As a result, this method consider addresses such as fe80:0:0:1:: or fe81:: to be unicast link-local addresses, whereas is_unicast_link_local_strict() does not. If you need a strict validation fully compliant with the RFC, use is_unicast_link_local_strict().

Examples

#![feature(ip)]

use std::net::Ipv6Addr;

fn main() {
    let ip = Ipv6Addr::new(0xfe80, 0, 0, 0, 0, 0, 0, 0);
    assert!(ip.is_unicast_link_local());

    let ip = Ipv6Addr::new(0xfe80, 0, 0, 0, 0xffff, 0xffff, 0xffff, 0xffff);
    assert!(ip.is_unicast_link_local());

    let ip = Ipv6Addr::new(0xfe80, 0, 0, 1, 0, 0, 0, 0);
    assert!(ip.is_unicast_link_local());
    assert!(!ip.is_unicast_link_local_strict());

    let ip = Ipv6Addr::new(0xfe81, 0, 0, 0, 0, 0, 0, 0);
    assert!(ip.is_unicast_link_local());
    assert!(!ip.is_unicast_link_local_strict());
}Run

See also

pub fn is_unicast_site_local(&self) -> bool[src]

🔬 This is a nightly-only experimental API. (ip #27709)

extra functionality has not been scrutinized to the level that it should be to be stable

Returns true if this is a deprecated unicast site-local address (fec0::/10). The unicast site-local address format is defined in RFC 4291 section 2.5.7 as:

|   10     |
|  bits    |         54 bits         |         64 bits            |
+----------+-------------------------+----------------------------+
|1111111011|        subnet ID        |       interface ID         |
+----------+-------------------------+----------------------------+

Examples

#![feature(ip)]

use std::net::Ipv6Addr;

fn main() {
    assert_eq!(Ipv6Addr::new(0, 0, 0, 0, 0, 0xffff, 0xc00a, 0x2ff).is_unicast_site_local(),
               false);
    assert_eq!(Ipv6Addr::new(0xfec2, 0, 0, 0, 0, 0, 0, 0).is_unicast_site_local(), true);
}Run

Warning

As per RFC 3879, the whole FEC0::/10 prefix is deprecated.
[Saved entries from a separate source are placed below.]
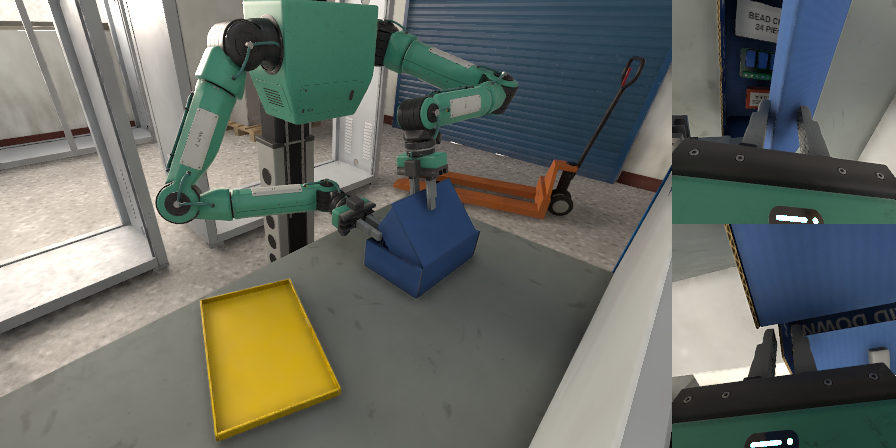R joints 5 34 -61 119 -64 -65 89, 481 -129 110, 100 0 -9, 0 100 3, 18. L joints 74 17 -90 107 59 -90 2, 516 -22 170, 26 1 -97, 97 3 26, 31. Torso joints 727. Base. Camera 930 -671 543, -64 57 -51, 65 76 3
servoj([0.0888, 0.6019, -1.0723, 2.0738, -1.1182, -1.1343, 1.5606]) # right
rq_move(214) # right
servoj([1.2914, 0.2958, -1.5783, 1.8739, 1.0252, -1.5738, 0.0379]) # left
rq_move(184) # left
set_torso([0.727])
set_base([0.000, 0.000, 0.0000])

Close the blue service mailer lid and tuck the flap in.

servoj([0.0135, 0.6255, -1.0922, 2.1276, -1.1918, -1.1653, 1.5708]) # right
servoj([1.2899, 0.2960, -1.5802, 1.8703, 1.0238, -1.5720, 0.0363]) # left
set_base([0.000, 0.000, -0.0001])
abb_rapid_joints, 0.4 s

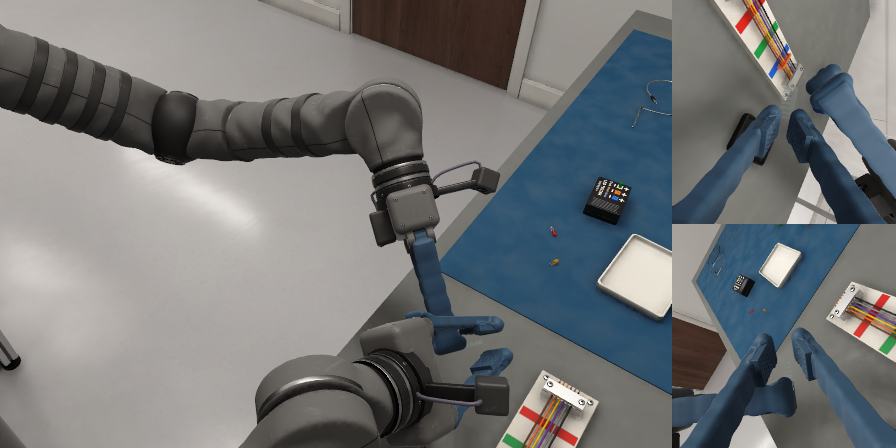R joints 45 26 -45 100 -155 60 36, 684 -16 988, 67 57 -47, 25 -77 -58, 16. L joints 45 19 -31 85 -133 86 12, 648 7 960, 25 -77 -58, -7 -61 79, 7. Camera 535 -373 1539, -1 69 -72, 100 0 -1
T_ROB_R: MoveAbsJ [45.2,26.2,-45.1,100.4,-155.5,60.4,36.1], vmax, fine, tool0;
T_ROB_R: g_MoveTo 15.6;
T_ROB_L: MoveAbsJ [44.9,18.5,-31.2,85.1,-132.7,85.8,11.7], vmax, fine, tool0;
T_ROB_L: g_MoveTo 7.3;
New software must not support site-local addresses.

pub fn is_documentation(&self) -> bool[src]

🔬 This is a nightly-only experimental API. (ip #27709)
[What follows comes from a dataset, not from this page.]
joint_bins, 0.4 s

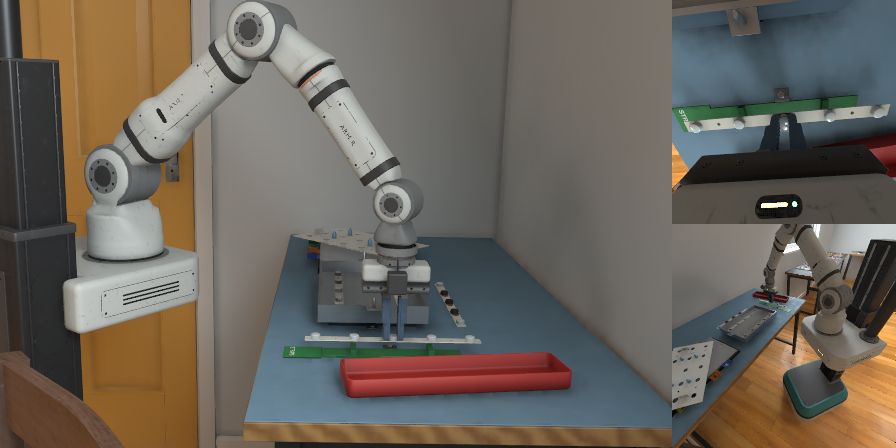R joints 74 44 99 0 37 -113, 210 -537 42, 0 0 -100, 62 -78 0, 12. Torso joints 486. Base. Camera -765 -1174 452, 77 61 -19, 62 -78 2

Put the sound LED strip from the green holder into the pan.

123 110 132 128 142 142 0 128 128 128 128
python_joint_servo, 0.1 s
extra functionality has not been scrutinized to the level that it should be to be stable

Returns true if this is an address reserved for documentation (2001:db8::/32).

This property is defined in IETF RFC 3849.

Examples

#![feature(ip)]

use std::net::Ipv6Addr;

fn main() {
    assert_eq!(Ipv6Addr::new(0, 0, 0, 0, 0, 0xffff, 0xc00a, 0x2ff).is_documentation(),
               false);
    assert_eq!(Ipv6Addr::new(0x2001, 0xdb8, 0, 0, 0, 0, 0, 0).is_documentation(), true);
}Run

pub fn is_unicast_global(&self) -> bool[src]
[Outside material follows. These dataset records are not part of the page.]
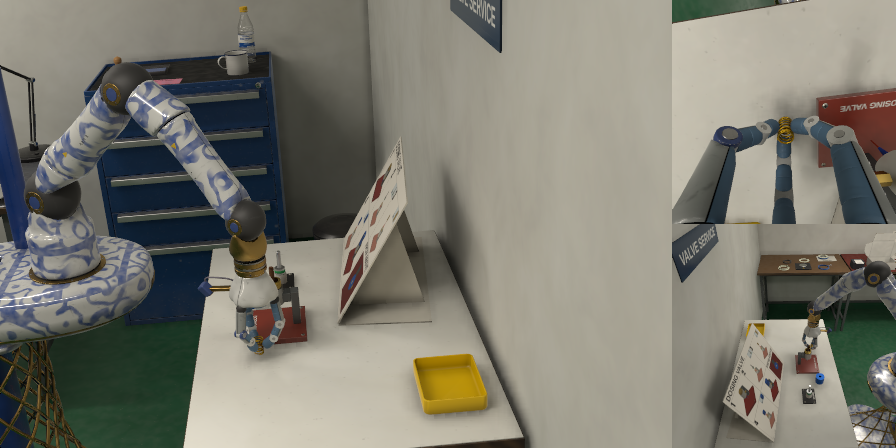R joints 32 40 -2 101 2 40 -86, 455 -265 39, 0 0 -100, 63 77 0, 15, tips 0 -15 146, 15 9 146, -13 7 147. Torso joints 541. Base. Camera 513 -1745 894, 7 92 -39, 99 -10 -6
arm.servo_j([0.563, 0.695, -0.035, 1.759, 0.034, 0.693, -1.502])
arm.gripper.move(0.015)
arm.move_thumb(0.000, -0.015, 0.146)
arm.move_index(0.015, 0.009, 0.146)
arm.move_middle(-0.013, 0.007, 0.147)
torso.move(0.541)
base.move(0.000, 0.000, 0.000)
🔬 This is a nightly-only experimental API. (ip #27709)

extra functionality has not been scrutinized to the level that it should be to be stable

Returns true if the address is a globally routable unicast address.

The following return false:

  • the loopback address
  • the link-local addresses
  • unique local addresses
  • the unspecified address
  • the address range reserved for documentation

This method returns true for site-local addresses as per RFC 4291 section 2.5.7

The special behavior of [the site-local unicast] prefix defined in [RFC3513] must no longer
be supported in new implementations (i.e., new implementations must treat this prefix as
Global Unicast).

Examples

#![feature(ip)]

use std::net::Ipv6Addr;

fn main() {
    assert_eq!(Ipv6Addr::new(0x2001, 0xdb8, 0, 0, 0, 0, 0, 0).is_unicast_global(), false);
    assert_eq!(Ipv6Addr::new(0, 0, 0, 0, 0, 0xffff, 0xc00a, 0x2ff).is_unicast_global(),
               true);
}Run

pub fn multicast_scope(&self) -> Option<Ipv6MulticastScope>[src]

🔬 This is a nightly-only experimental API. (ip #27709)

extra functionality has not been scrutinized to the level that it should be to be stable

Returns the address's multicast scope if the address is multicast.

Examples

#![feature(ip)]

use std::net::{Ipv6Addr, Ipv6MulticastScope};

fn main() {
    assert_eq!(Ipv6Addr::new(0xff0e, 0, 0, 0, 0, 0, 0, 0).multicast_scope(),
                             Some(Ipv6MulticastScope::Global));
    assert_eq!(Ipv6Addr::new(0, 0, 0, 0, 0, 0xffff, 0xc00a, 0x2ff).multicast_scope(), None);
}Run

pub fn is_multicast(&self) -> bool1.7.0[src]

Returns true if this is a multicast address (ff00::/8).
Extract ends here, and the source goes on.